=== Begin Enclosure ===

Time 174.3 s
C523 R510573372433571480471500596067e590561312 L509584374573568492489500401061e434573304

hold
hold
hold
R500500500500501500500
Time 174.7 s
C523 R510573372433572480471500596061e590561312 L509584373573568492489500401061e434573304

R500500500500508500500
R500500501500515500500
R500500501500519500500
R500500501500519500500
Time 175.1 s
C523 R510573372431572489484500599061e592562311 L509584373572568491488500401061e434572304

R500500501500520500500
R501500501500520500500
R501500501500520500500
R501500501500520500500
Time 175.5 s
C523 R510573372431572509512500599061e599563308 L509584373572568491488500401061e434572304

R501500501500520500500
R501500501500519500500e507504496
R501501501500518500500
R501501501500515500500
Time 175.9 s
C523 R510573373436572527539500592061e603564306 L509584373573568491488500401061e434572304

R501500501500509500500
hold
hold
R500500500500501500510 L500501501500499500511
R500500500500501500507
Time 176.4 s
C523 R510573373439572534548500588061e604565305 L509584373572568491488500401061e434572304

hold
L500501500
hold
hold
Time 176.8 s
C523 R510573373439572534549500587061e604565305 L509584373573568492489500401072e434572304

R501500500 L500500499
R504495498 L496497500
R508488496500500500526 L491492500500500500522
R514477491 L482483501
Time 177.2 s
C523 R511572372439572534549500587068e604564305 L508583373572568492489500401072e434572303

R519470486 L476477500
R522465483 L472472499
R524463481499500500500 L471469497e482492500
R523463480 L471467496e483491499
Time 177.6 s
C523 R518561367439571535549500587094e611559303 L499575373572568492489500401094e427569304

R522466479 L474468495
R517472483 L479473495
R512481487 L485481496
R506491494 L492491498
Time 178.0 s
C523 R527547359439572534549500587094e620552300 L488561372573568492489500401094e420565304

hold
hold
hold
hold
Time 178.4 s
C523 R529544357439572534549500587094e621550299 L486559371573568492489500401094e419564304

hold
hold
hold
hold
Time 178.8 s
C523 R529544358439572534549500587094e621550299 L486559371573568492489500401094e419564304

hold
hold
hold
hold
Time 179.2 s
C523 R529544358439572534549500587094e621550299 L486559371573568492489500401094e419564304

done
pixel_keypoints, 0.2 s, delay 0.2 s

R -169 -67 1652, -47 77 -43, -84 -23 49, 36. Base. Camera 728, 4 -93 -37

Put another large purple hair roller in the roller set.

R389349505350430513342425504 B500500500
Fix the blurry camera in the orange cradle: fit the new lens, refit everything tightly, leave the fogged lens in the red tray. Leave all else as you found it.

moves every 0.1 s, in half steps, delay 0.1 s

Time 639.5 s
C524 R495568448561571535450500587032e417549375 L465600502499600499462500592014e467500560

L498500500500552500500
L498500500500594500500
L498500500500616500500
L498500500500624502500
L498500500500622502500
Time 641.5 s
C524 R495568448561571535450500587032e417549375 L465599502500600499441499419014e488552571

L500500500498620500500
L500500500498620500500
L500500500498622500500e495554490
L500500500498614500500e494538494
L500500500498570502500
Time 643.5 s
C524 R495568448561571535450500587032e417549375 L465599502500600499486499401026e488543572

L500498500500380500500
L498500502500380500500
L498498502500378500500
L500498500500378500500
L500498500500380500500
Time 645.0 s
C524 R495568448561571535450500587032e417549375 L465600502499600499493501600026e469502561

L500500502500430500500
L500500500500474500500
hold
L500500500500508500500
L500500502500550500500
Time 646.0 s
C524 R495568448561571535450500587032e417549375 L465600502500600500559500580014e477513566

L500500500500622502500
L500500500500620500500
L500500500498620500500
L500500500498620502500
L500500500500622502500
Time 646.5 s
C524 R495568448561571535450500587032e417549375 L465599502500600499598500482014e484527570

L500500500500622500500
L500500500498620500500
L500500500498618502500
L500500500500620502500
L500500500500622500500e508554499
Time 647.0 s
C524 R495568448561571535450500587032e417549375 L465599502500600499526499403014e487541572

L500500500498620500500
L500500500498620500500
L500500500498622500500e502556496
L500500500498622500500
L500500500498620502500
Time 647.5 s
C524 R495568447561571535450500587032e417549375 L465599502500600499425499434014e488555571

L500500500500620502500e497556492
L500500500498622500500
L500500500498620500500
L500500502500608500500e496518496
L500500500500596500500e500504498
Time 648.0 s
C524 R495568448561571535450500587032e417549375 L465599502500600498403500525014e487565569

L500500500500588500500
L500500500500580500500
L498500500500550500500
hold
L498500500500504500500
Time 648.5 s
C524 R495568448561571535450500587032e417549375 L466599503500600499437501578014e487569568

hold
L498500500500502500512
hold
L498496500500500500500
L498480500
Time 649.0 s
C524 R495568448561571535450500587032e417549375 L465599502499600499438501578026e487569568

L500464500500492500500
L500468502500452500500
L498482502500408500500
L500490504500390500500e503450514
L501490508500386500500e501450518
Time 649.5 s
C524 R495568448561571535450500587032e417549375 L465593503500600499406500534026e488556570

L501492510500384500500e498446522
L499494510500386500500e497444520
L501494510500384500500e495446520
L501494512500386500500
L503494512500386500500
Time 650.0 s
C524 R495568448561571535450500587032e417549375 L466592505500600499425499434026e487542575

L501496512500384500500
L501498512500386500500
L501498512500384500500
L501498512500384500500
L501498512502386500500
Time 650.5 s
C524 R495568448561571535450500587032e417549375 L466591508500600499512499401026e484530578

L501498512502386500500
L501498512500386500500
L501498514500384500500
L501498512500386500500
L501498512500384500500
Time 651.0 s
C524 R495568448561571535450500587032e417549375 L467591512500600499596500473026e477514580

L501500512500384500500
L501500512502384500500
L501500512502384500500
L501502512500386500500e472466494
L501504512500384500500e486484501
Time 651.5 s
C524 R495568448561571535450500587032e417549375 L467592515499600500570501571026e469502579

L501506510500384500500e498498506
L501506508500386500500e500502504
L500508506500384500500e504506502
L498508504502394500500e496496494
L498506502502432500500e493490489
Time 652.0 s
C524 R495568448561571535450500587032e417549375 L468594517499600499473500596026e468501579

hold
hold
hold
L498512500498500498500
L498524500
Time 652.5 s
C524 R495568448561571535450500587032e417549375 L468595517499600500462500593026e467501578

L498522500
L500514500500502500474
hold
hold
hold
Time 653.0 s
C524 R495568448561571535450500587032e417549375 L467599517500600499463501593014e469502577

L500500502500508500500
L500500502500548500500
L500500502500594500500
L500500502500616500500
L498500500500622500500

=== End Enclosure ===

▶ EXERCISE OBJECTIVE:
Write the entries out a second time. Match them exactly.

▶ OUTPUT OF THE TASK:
Time 174.3 s
C523 R510573372433571480471500596067e590561312 L509584374573568492489500401061e434573304

hold
hold
hold
R500500500500501500500
Time 174.7 s
C523 R510573372433572480471500596061e590561312 L509584373573568492489500401061e434573304

R500500500500508500500
R500500501500515500500
R500500501500519500500
R500500501500519500500
Time 175.1 s
C523 R510573372431572489484500599061e592562311 L509584373572568491488500401061e434572304

R500500501500520500500
R501500501500520500500
R501500501500520500500
R501500501500520500500
Time 175.5 s
C523 R510573372431572509512500599061e599563308 L509584373572568491488500401061e434572304

R501500501500520500500
R501500501500519500500e507504496
R501501501500518500500
R501501501500515500500
Time 175.9 s
C523 R510573373436572527539500592061e603564306 L509584373573568491488500401061e434572304

R501500501500509500500
hold
hold
R500500500500501500510 L500501501500499500511
R500500500500501500507
Time 176.4 s
C523 R510573373439572534548500588061e604565305 L509584373572568491488500401061e434572304

hold
L500501500
hold
hold
Time 176.8 s
C523 R510573373439572534549500587061e604565305 L509584373573568492489500401072e434572304

R501500500 L500500499
R504495498 L496497500
R508488496500500500526 L491492500500500500522
R514477491 L482483501
Time 177.2 s
C523 R511572372439572534549500587068e604564305 L508583373572568492489500401072e434572303

R519470486 L476477500
R522465483 L472472499
R524463481499500500500 L471469497e482492500
R523463480 L471467496e483491499
Time 177.6 s
C523 R518561367439571535549500587094e611559303 L499575373572568492489500401094e427569304

R522466479 L474468495
R517472483 L479473495
R512481487 L485481496
R506491494 L492491498
Time 178.0 s
C523 R527547359439572534549500587094e620552300 L488561372573568492489500401094e420565304

hold
hold
hold
hold
Time 178.4 s
C523 R529544357439572534549500587094e621550299 L486559371573568492489500401094e419564304

hold
hold
hold
hold
Time 178.8 s
C523 R529544358439572534549500587094e621550299 L486559371573568492489500401094e419564304

hold
hold
hold
hold
Time 179.2 s
C523 R529544358439572534549500587094e621550299 L486559371573568492489500401094e419564304

done
pixel_keypoints, 0.2 s, delay 0.2 s

R -169 -67 1652, -47 77 -43, -84 -23 49, 36. Base. Camera 728, 4 -93 -37

Put another large purple hair roller in the roller set.

R389349505350430513342425504 B500500500
Fix the blurry camera in the orange cradle: fit the new lens, refit everything tightly, leave the fogged lens in the red tray. Leave all else as you found it.

moves every 0.1 s, in half steps, delay 0.1 s

Time 639.5 s
C524 R495568448561571535450500587032e417549375 L465600502499600499462500592014e467500560

L498500500500552500500
L498500500500594500500
L498500500500616500500
L498500500500624502500
L498500500500622502500
Time 641.5 s
C524 R495568448561571535450500587032e417549375 L465599502500600499441499419014e488552571

L500500500498620500500
L500500500498620500500
L500500500498622500500e495554490
L500500500498614500500e494538494
L500500500498570502500
Time 643.5 s
C524 R495568448561571535450500587032e417549375 L465599502500600499486499401026e488543572

L500498500500380500500
L498500502500380500500
L498498502500378500500
L500498500500378500500
L500498500500380500500
Time 645.0 s
C524 R495568448561571535450500587032e417549375 L465600502499600499493501600026e469502561

L500500502500430500500
L500500500500474500500
hold
L500500500500508500500
L500500502500550500500
Time 646.0 s
C524 R495568448561571535450500587032e417549375 L465600502500600500559500580014e477513566

L500500500500622502500
L500500500500620500500
L500500500498620500500
L500500500498620502500
L500500500500622502500
Time 646.5 s
C524 R495568448561571535450500587032e417549375 L465599502500600499598500482014e484527570

L500500500500622500500
L500500500498620500500
L500500500498618502500
L500500500500620502500
L500500500500622500500e508554499
Time 647.0 s
C524 R495568448561571535450500587032e417549375 L465599502500600499526499403014e487541572

L500500500498620500500
L500500500498620500500
L500500500498622500500e502556496
L500500500498622500500
L500500500498620502500
Time 647.5 s
C524 R495568447561571535450500587032e417549375 L465599502500600499425499434014e488555571

L500500500500620502500e497556492
L500500500498622500500
L500500500498620500500
L500500502500608500500e496518496
L500500500500596500500e500504498
Time 648.0 s
C524 R495568448561571535450500587032e417549375 L465599502500600498403500525014e487565569

L500500500500588500500
L500500500500580500500
L498500500500550500500
hold
L498500500500504500500
Time 648.5 s
C524 R495568448561571535450500587032e417549375 L466599503500600499437501578014e487569568

hold
L498500500500502500512
hold
L498496500500500500500
L498480500
Time 649.0 s
C524 R495568448561571535450500587032e417549375 L465599502499600499438501578026e487569568

L500464500500492500500
L500468502500452500500
L498482502500408500500
L500490504500390500500e503450514
L501490508500386500500e501450518
Time 649.5 s
C524 R495568448561571535450500587032e417549375 L465593503500600499406500534026e488556570

L501492510500384500500e498446522
L499494510500386500500e497444520
L501494510500384500500e495446520
L501494512500386500500
L503494512500386500500
Time 650.0 s
C524 R495568448561571535450500587032e417549375 L466592505500600499425499434026e487542575

L501496512500384500500
L501498512500386500500
L501498512500384500500
L501498512500384500500
L501498512502386500500
Time 650.5 s
C524 R495568448561571535450500587032e417549375 L466591508500600499512499401026e484530578

L501498512502386500500
L501498512500386500500
L501498514500384500500
L501498512500386500500
L501498512500384500500
Time 651.0 s
C524 R495568448561571535450500587032e417549375 L467591512500600499596500473026e477514580

L501500512500384500500
L501500512502384500500
L501500512502384500500
L501502512500386500500e472466494
L501504512500384500500e486484501
Time 651.5 s
C524 R495568448561571535450500587032e417549375 L467592515499600500570501571026e469502579

L501506510500384500500e498498506
L501506508500386500500e500502504
L500508506500384500500e504506502
L498508504502394500500e496496494
L498506502502432500500e493490489
Time 652.0 s
C524 R495568448561571535450500587032e417549375 L468594517499600499473500596026e468501579

hold
hold
hold
L498512500498500498500
L498524500
Time 652.5 s
C524 R495568448561571535450500587032e417549375 L468595517499600500462500593026e467501578

L498522500
L500514500500502500474
hold
hold
hold
Time 653.0 s
C524 R495568448561571535450500587032e417549375 L467599517500600499463501593014e469502577

L500500502500508500500
L500500502500548500500
L500500502500594500500
L500500502500616500500
L498500500500622500500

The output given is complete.